As expected, the US Federal Communications Commission on Thursday voted along party lines to repeal Obama-era net neutrality regulations.
Just before the vote, FCC Chairman Ajit Pai released a little video. The video was supposed to reassure people that his proposed changes would keep the internet a place where you could do all the things you normally do:
Let’s talk about a few points here, shall we?
No one ever said repealing Obama-era net neutrality would make the internet go away. No one said killing net neutrality would make it so people couldn’t post photos of their food on Instagram or take away YouTube. What supporters of net neutrality have argued is that, under the proposed changes, internet providers could sell the speed at which users can do all those things to the highest bidder.
Let’s also discuss his use of the “Harlem Shake” and the cast of characters in that segment.
The brunette woman dancing to Pai’s side, appearing to hold a cigarette, is a woman that people who love governmental conspiracy theories might recognize.
Gizmodo credits Alexander Smith, a musician, with noticing the woman first. It might look like Kat Dennings, she of “Nick and Norah’s Infinite Playlist” and “Two Broke Girls” fame. It is most assuredly not.
“One of the Daily Caller employees that danced alongside Pai in the video seems to be a proponent of Pizzagate, the infamous and completely baseless internet conspiracy theory claiming prominent Washington, D.C. Democrats were running a child sex trafficking ring out of a local pizza restaurant. The woman in question, Daily Caller video producer Martina Markota, appears to the right of Pai during the Harlem Shake portion of the video.”
Remember Pizzagate? A refresher from Slate: “In the run-up to the 2016 election, a viral myth had it that Hillary Clinton and her campaign chairman were managing a child sex ring in the basement of a pizza shop. The hoax spread through 4chan, Twitter and fake news sites and eventually spurred a man to discharge an assault rifle inside Comet Ping Pong, the D.C. pizzeria in question.”
And here’s the chairman of the FCC, using this person in a video – and a meme that ran its course several years ago, if we’re being truthful, a meaningless fad—to argue for calm and rational thought about his proposed changes to the governance of the internet.
Got that? Good.
By the way, the people behind the Harlem Shake are thinking about suing Pai for using their song without permission. As one website put it, the chair of the FCC doesn’t understand copyright law – kind of makes you question how well he can possibly understand how the internet works and, as a result, how best to operate and oversee its regulation?

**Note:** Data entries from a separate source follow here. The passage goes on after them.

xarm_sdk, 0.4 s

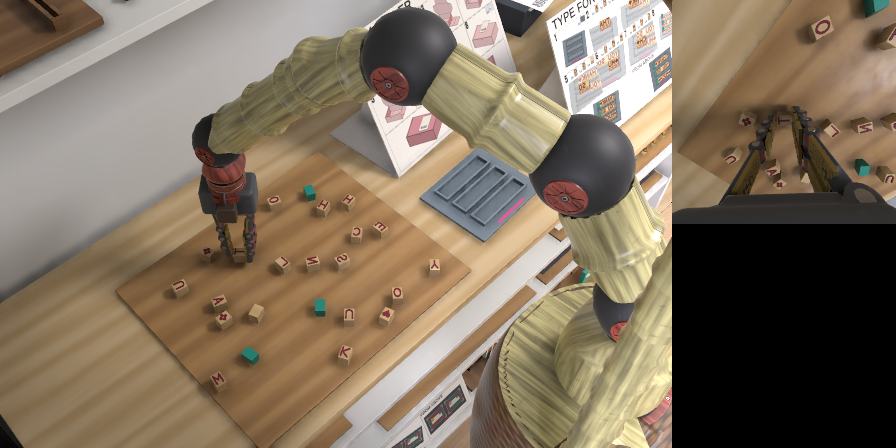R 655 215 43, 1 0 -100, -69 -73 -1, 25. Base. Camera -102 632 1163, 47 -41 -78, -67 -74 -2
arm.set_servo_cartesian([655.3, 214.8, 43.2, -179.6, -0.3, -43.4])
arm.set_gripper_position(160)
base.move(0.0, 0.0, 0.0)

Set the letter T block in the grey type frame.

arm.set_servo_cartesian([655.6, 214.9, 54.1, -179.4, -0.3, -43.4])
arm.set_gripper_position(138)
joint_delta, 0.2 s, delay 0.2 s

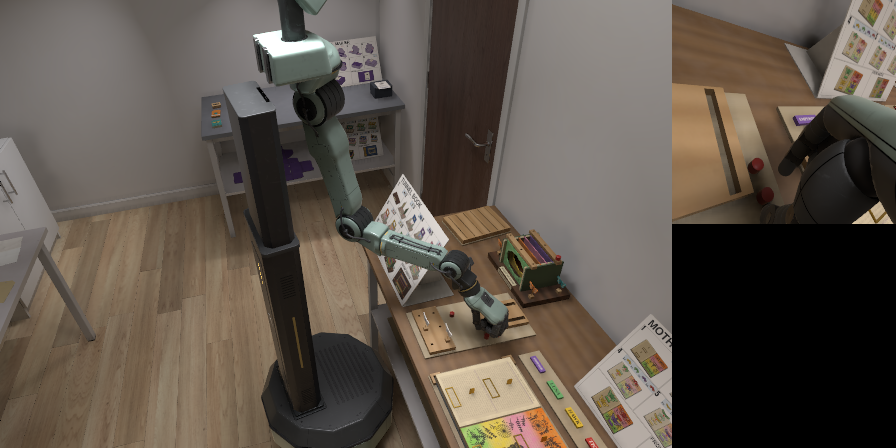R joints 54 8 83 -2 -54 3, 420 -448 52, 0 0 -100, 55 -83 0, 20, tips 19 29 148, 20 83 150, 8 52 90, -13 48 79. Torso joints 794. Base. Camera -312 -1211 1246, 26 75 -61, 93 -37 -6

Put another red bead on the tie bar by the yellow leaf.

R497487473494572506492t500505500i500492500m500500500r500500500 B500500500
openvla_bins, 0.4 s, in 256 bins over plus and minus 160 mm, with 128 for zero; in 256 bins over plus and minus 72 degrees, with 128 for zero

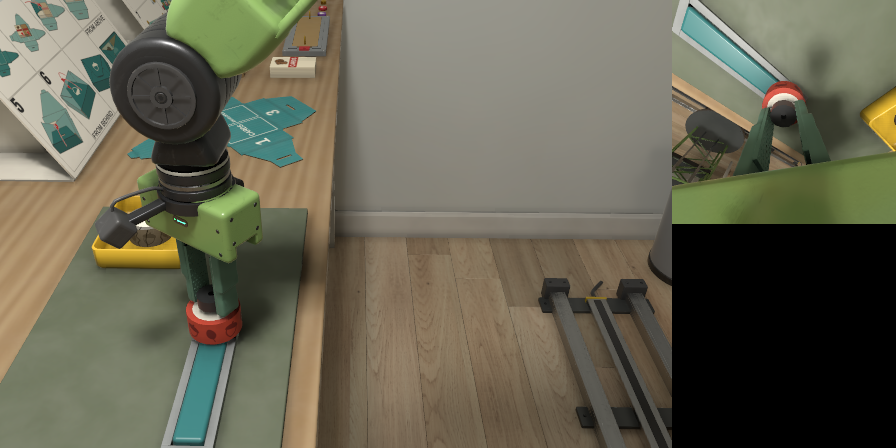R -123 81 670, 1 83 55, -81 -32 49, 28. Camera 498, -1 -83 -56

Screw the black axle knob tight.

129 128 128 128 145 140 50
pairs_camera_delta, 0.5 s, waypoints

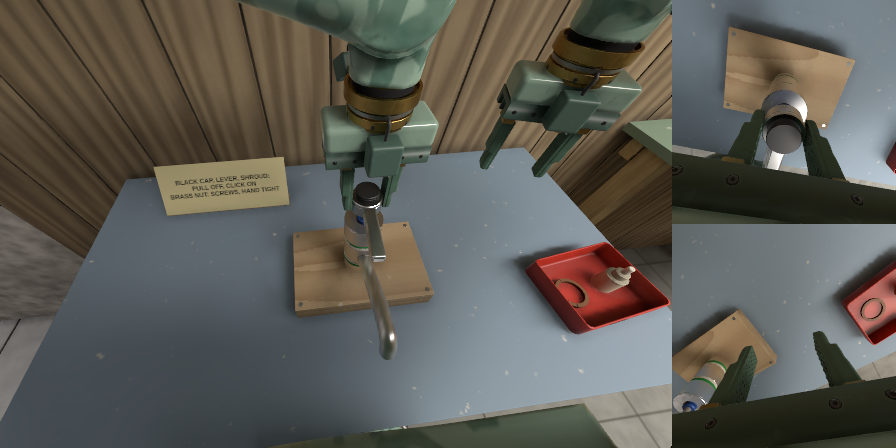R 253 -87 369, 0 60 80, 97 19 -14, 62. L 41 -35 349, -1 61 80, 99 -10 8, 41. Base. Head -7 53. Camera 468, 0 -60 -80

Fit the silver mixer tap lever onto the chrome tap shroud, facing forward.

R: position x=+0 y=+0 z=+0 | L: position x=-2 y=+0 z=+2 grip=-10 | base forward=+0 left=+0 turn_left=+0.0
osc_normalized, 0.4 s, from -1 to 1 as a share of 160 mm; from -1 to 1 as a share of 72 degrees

The video was taken down for a few hours on Sunday but has been reposted on YouTube. This is now possibly becoming a challenge to the Digital Millennium Copyright Act (DMCA), which gives creators the right to have YouTube take down videos that infringe on their copyrights (see the Dancing Baby case for a bonkers example of DMCAs and how messy they can get).
Baauer, the meme’s creator, told The Verge that he’s “appalled to be associated in any way with the repeal of net neutrality.”
Now for the reassuring thoughts.
When the Obama-era net neutrality regs were first proposed, there was controversy. There were lawsuits. Rules were written and rewritten and edited and made sure to follow the letter of the law. These regulations might have been voted out, but don’t for a moment thing the fight is done.
Already we know that the Attorney General of New York is filing a lawsuit on behalf of the two million comments in support of the new regs that were filed fraudulently.
We also now know that more than a dozen states are going to take their own action to preserve internet protections as outlined under the previous regulations.
The ACLU is filing a lawsuit and says the next hoop for net neutrality will be in Congress, “where pro-network neutrality members will press to use something called the Congressional Review Act to undo this hasty and misguided action. The CRA is a relatively new tool that allows Congress to reverse regulatory action within 60 legislative days of their enactment,” the group says.
The ACLU is calling on people to call their congressional leaders, but this is likely to be a fight along party lines. Again. Because that’s how American politics works right now.
“If the push for reversal of the FCC’s action through the CRA doesn’t succeed, then the action will turn to the states. We’re already working with state and local leaders to find every possible means to keep pushing on this issue and signal that the country won’t roll over,” the ACLU continues. “We will be helping legislators figure out what protections they can enact at the state and local level, providing model legislation and resolutions. And working with our People Power organization to help Americans have a voice on this important issue.”
The biggest takeaway is that this is a process; nothing’s going to change overnight. We’re looking at a regulatory, legislative and probably prosecutorial journey ahead.